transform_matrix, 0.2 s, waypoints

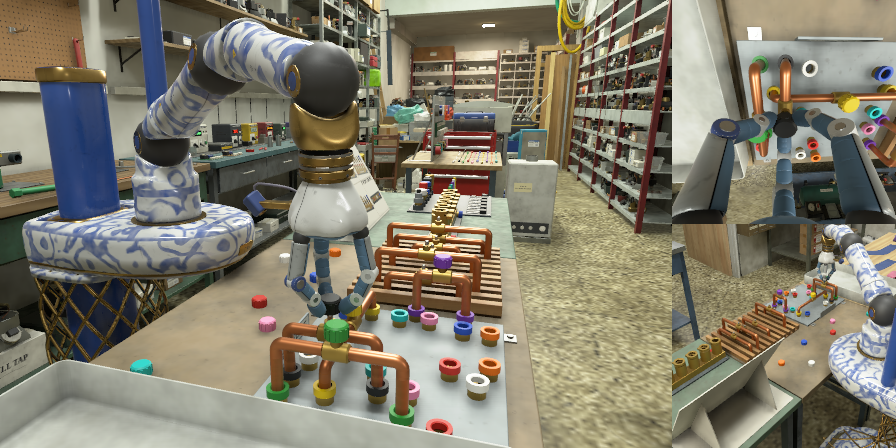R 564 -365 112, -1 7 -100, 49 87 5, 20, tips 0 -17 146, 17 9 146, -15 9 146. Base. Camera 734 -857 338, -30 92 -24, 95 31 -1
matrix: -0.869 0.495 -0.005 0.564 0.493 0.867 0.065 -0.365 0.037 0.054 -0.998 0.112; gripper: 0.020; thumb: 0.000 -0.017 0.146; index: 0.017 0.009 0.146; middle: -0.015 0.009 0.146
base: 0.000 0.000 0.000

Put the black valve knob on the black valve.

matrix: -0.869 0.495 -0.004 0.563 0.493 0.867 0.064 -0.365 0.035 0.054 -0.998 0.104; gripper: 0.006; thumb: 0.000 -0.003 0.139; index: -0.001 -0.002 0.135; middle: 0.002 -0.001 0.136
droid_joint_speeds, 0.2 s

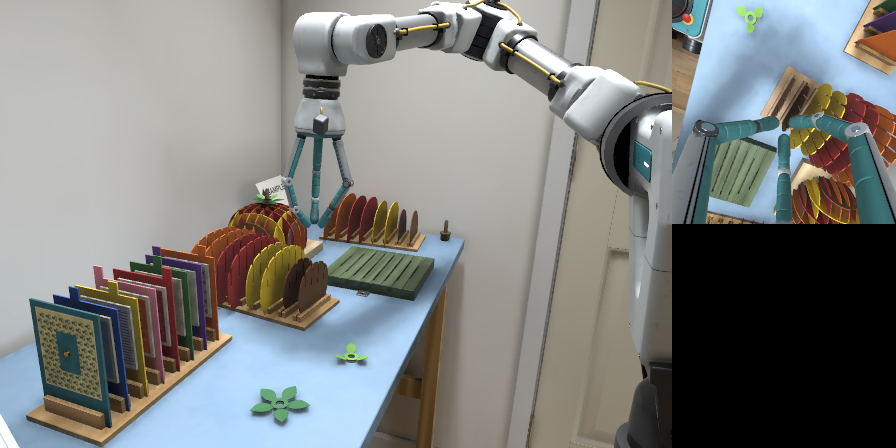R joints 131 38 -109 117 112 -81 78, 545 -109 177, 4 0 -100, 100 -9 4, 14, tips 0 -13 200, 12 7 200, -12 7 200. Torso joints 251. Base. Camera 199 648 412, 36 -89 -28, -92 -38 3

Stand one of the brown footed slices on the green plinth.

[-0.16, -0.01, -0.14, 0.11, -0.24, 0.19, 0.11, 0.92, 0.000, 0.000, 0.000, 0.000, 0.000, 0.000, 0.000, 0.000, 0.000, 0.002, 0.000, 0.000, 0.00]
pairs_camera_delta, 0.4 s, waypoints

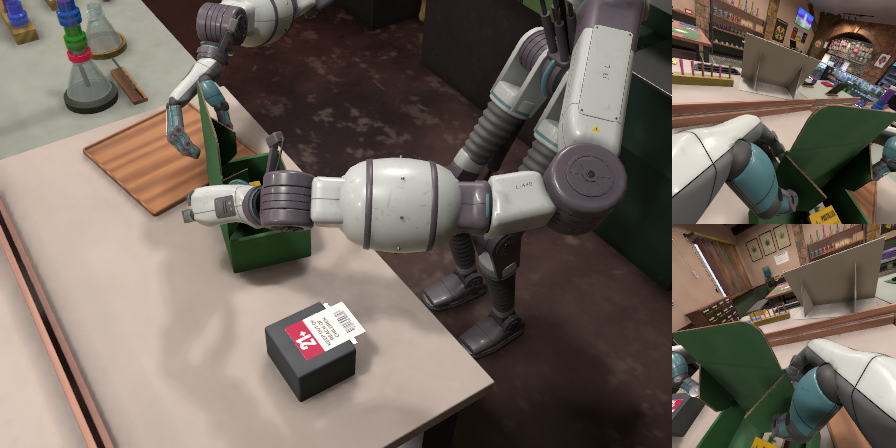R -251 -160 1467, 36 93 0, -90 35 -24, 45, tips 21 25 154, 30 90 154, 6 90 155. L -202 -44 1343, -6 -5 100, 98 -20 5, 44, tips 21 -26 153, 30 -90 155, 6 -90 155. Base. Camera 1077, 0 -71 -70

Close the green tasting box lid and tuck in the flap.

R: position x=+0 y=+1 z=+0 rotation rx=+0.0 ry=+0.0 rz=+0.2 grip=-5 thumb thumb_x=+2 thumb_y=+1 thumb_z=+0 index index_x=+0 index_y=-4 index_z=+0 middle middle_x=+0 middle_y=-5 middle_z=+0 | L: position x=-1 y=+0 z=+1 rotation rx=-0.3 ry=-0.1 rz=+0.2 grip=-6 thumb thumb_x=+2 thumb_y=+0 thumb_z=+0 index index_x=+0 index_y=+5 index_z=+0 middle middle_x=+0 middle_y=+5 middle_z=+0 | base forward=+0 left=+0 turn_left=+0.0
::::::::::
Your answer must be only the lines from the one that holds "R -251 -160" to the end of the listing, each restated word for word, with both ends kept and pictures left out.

R -251 -160 1467, 36 93 0, -90 35 -24, 45, tips 21 25 154, 30 90 154, 6 90 155. L -202 -44 1343, -6 -5 100, 98 -20 5, 44, tips 21 -26 153, 30 -90 155, 6 -90 155. Base. Camera 1077, 0 -71 -70

Close the green tasting box lid and tuck in the flap.

R: position x=+0 y=+1 z=+0 rotation rx=+0.0 ry=+0.0 rz=+0.2 grip=-5 thumb thumb_x=+2 thumb_y=+1 thumb_z=+0 index index_x=+0 index_y=-4 index_z=+0 middle middle_x=+0 middle_y=-5 middle_z=+0 | L: position x=-1 y=+0 z=+1 rotation rx=-0.3 ry=-0.1 rz=+0.2 grip=-6 thumb thumb_x=+2 thumb_y=+0 thumb_z=+0 index index_x=+0 index_y=+5 index_z=+0 middle middle_x=+0 middle_y=+5 middle_z=+0 | base forward=+0 left=+0 turn_left=+0.0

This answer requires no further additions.